A walk on the wild side by Donal Kennedy

Screen Shot 2015-11-04 at 09.12.52

A whole month elapsed between the 26 June 1914 murder of Archduke Franz Ferdinand and his wife Sophie in Sarajevo and the next shots fired in anger in Europe. Then, on 26 July 1914 Britain’s King’s Own Scottish Borderers shot down unarmed civilians on Dublin’s Bachelor’s Walk, killing four and wounding many more. Nine days later Britain was at war,  allied to the Serbian state whose agents armed and inspired the murderers at Sarajevo.

On the evening of 11 November 1914, to celebrate the Armistice signed that morning in France, a mob smashed into Sinn Fein’s  Dublin Headquarters and assaulted an unarmed man who died as a result three days later. He was an acclaimed author and had been Ireland’s youngest editor when with THE SOUTHERN STAR. His name was Seumas O’Kelly.

It seems to me that a narrative of the Great War, in the West, might be book-ended by remembrance of those incidents. But between those book-ends the story might be told of the three unarmed Dublin journalists, including Ireland’s most prominent pacifist, shot on the orders of a Captain of the Royal Irish Regiment, on 25 April 1916 in Rathmines.

Considering that two of the  murdered journalists were supporters of the Union with Britain, it’s remarkable that they can be forgotten today. Perhaps their names should live for ever more on the Rolls of Honour of some publications today?



6 Responses to A walk on the wild side by Donal Kennedy

  1. Jim Neeson November 4, 2015 at 10:06 am #


  2. Iolar November 4, 2015 at 11:15 am #

    It is evident that some Irish newspapers were critical of the British forces of occupation in Ireland. Newspapers at the time regularly reported “Carsonite volunteers shooting Catholics, burning dwellings and forcing thousands from their employment and it did not stop in 1921. A Feminist Review (No. 6, 2000) raised questions about the the number of women assaulted in militarized areas of the country by drunken Black and Tans. Perhaps it is time that a Roll of Honour should address the bravery of the men and women who lived in a small nation, decimated by a An Gorta Mór, in the midst of intimidation and violence generated by a British government with soldiers, artillery, guns and a complete contempt for human rights.

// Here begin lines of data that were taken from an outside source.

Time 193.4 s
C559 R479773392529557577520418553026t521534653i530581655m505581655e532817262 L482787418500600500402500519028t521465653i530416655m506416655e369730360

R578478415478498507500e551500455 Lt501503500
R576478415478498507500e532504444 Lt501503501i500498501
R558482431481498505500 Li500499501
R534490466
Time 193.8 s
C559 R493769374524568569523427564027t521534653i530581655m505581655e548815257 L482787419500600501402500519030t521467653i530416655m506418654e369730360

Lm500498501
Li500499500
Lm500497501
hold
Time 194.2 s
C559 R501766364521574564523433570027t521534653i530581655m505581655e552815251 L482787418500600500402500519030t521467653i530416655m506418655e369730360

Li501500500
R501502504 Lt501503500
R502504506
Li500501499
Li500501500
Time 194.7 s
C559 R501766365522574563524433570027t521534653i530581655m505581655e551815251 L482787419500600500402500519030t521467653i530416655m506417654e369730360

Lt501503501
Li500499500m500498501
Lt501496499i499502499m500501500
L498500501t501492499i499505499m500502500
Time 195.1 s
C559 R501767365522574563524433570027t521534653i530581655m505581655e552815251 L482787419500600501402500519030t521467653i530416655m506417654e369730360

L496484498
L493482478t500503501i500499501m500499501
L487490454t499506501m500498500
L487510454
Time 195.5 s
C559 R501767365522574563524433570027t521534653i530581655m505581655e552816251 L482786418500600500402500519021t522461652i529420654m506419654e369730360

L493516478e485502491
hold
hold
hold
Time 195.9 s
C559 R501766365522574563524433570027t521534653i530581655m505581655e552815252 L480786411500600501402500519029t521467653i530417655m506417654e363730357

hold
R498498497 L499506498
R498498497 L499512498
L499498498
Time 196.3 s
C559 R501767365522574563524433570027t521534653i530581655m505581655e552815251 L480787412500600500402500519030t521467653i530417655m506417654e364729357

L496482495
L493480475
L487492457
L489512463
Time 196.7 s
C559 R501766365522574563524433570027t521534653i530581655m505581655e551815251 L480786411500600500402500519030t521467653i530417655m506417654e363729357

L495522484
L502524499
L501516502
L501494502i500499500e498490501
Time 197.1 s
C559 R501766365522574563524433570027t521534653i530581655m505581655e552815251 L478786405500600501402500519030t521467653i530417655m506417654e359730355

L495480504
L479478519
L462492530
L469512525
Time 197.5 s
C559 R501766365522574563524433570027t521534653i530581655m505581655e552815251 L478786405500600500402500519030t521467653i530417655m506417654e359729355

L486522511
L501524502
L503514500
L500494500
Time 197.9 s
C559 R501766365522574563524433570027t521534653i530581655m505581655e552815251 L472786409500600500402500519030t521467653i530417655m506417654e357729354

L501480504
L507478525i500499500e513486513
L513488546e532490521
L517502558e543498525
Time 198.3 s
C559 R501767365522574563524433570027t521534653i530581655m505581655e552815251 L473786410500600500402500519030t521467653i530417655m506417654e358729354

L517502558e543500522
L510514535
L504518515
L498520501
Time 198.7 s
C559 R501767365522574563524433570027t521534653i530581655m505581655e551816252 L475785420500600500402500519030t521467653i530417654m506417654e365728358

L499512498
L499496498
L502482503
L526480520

  3. Pointis November 4, 2015 at 12:19 pm #

    Well done that is fascinating stuff Donal. Can those incidents be read about in a book somewhere?

    • Donal Kennedy November 4, 2015 at 11:39 pm #

      The Armistice was, of course, on 11 NOVEMBER 1918 (NOT 1914). All the incidents happened. But so did millions more.

      I just highlighted these incidents to stimulate thought on those times and to
      challenge THE SYCOPHANTIC RHYTHM BOYS who lick John Bull’s Jackboots.

      It would be nice if someone wrote a lyric to the tune “THE GOOD SHIP LOLLIPOP”

      but entitled “THE BULLSHIT POPPYCOCK”for the seaon that is in it.

  4. Donal Kennedy November 4, 2015 at 1:58 pm #

    Into the 1960s THE IRISH TIMES included in its ROLL OF HONOUR
    District Inspector Swanzy of the Royal Irish Constabulary. A Cork
    Inquest in 1920 implicated him in an incident. The British then suppressed
    Inquests and replaced them with Military Inquiries.

    Check with the Tara Street Walkers

    • Iolar November 4, 2015 at 3:53 pm #

      The RTÉ series, ‘Who Do You Think You Are?’ recently featured Brendan O’Carroll’s search for facts about the shooting of his grandfather in Dublin in 1920. He did in fact discover evidence which implicated the security forces and the man who ‘assassinated’ his grandfather during the Irish War of Independence nearly 100 years ago.

      O’Carroll, had until now believed that Peter O’Carroll was shot by drunken members of the infamous Black and Tans. Evidence has been produced that Mr O’Carroll was in fact executed by an ‘intelligence’ officer.